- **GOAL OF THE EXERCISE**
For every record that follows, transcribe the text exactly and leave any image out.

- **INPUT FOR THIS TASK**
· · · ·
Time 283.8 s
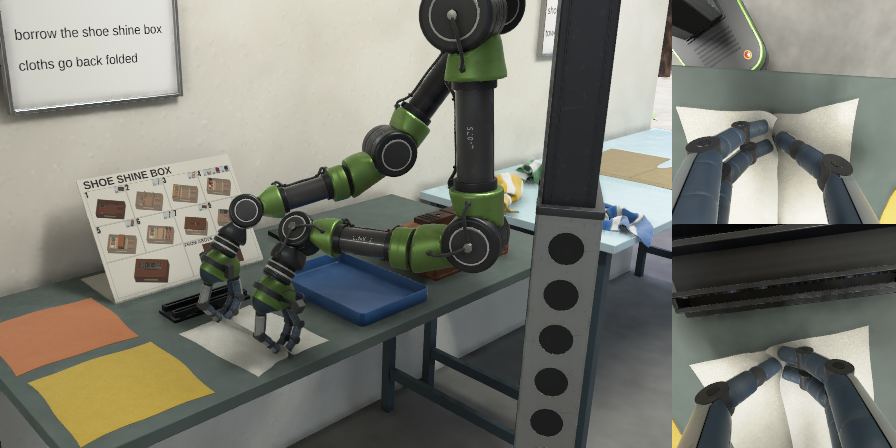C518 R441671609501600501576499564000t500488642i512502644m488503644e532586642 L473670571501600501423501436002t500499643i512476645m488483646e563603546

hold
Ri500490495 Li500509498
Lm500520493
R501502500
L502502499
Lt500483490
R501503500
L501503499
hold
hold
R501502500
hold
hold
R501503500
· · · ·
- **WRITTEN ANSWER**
Time 283.8 s
C518 R441671609501600501576499564000t500488642i512502644m488503644e532586642 L473670571501600501423501436002t500499643i512476645m488483646e563603546

hold
Ri500490495 Li500509498
Lm500520493
R501502500
L502502499
Lt500483490
R501503500
L501503499
hold
hold
R501502500
hold
hold
R501503500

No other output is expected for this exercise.